Unter Telepflege versteht man ergänzende Pflege und Betreuung, die für zu Hause lebende Menschen aus der Ferne geleistet wird. Es sind digitale Technologien, die zwischenmenschliche Hilfe unterstützen oder möglich machen. Telepflege richtet sich in erster Linie an ältere Menschen, die so lange wie möglich in ihrem Zuhause unabhängig bleiben wollen. Mit digitalen Gesundheitsanwendungen, wie Apps, können Pflegebedürftige und pflegende Angehörige bei Bedarf zusätzliche gesundheitliche und soziale Betreuung durch professionelles Pflegepersonal in Anspruch nehmen. Auch Freunde, Nachbarn und Bekannte können über Telepflege orts- und zeitunabhängig Hilfe leisten. Telepflege zeigt auch positive Auswirkungen auf den Einsatz von Pflegepersonal: z.B. Fahrtzeiten und Hausbesuche können optimal geplant werden.
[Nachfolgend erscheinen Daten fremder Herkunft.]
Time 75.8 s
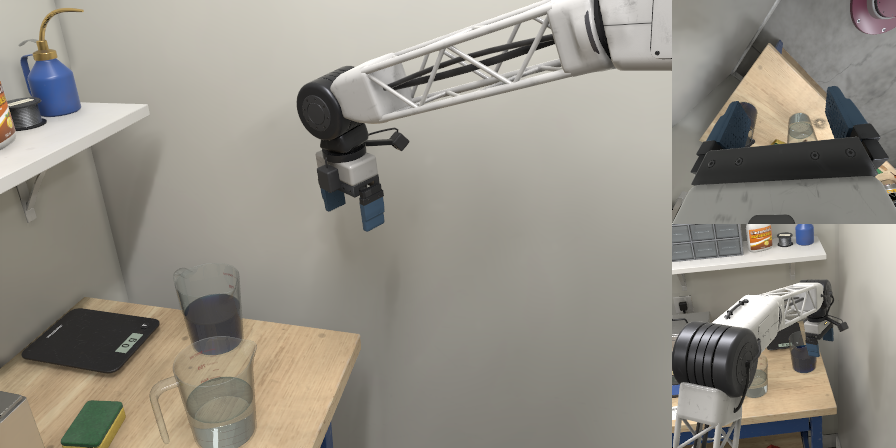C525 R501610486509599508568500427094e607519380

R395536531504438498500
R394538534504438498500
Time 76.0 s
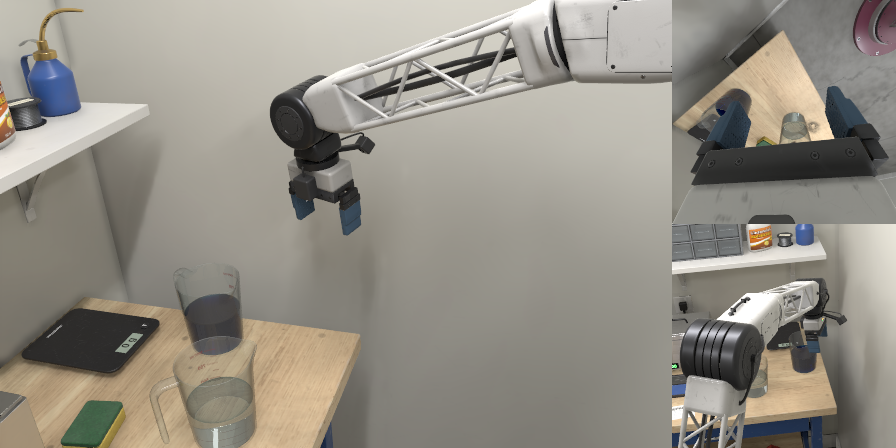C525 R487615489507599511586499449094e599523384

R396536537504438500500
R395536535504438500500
„Wie und wo man von wem im Alter gepflegt werden möchte, ist eine sehr individuelle Entscheidung“, sagt Markus Canazei vom Institut für Psychologie, Projektverantwortlicher für die Universität Innsbruck. „Der Ausbau von Telepflege wird zu einer Weiterentwicklung der Versorgungslandschaft in Österreich, mit positiver Auswirkung für alle Betroffenen, beitragen.“
Was macht der TeleCareHub?
TeleCareHub ist eine Anlaufstelle für alle, die sich für Telepflege interessieren, und bietet einen Überblick über entsprechende Personendienstleistungen und technische Lösungen in Österreich. Ältere Menschen erhalten über eine individuelle Beratung eine Erweiterung der Perspektive für ein langes, gesundes und selbständiges Leben zu Hause. Pflegenden Angehörigen und all jenen, die ältere Menschen zu Hause betreuen, werden Möglichkeiten vorgestellt, wie sie bei der Ausübung ihrer Tätigkeiten entlastet werden.
Weiterhin werden professionellen Leistungserbringer*innen unterstützende Leistungen und technische Lösungen vorgeschlagen. Im österreichischen Gesundheitssystem können Versicherte, anders als in Deutschland, keine digitalen Gesundheitsanwendungen auf Kassenrezept beziehen. „Studien zeigen, dass durch den Einsatz mobiler Technologien eine bessere ambulante Versorgungsstruktur geschaffen wird“, sagt Canazei. „Der TeleCareHub, die neue Drehscheibe für Telepflege, will ein ähnliches Recht für die österreichische Bevölkerung in der Gesundheitspolitik erreichen.“
Aus diesem Grund wird in den nächsten Jahren unter anderem eine umfangreiche Feldstudie durchgeführt, die die Auswirkungen von digitalen Gesundheitsanwendungen auf Pflegende und pflegende Angehörige untersucht. Ergänzt wird das durch einen kontinuierlichen Austausch mit Interessensgruppen des Gesundheitswesens. Mit einem Anstieg des Bekanntheitsgrades für die Aktivitäten von TeleCareHub im Gesundheitsbereich soll das Vertrauen in Telepflege gestärkt und eine positive Meinungsbildung zu „App auf Rezept“ in Österreich initiiert werden. Im TeleCareHub wirken 24 weitere Organisationen mit, die Telepflege zu einem breiten Einsatz in der Praxis zu bringen.
Modellhafte Lösungen
Der österreichweite TeleCareHub wurde von der Österreichischen Forschungsfördergesellschaft (FFG) als Leitprojekt ausgewählt und ist im FFG-Programm „benefit“ vom Bundesministerium für Klimaschutz, Umwelt, Energie, Mobilität, Innovation und Technologie (BMK) gefördert. Leitprojekte der FFG dienen der Stärkung eines Sektors und schaffen modellhafte Lösungen für wichtige gesellschaftliche Herausforderungen. Ziel ist ein stärkeres Bewusstsein für Telepflege in der Öffentlichkeit zu schaffen.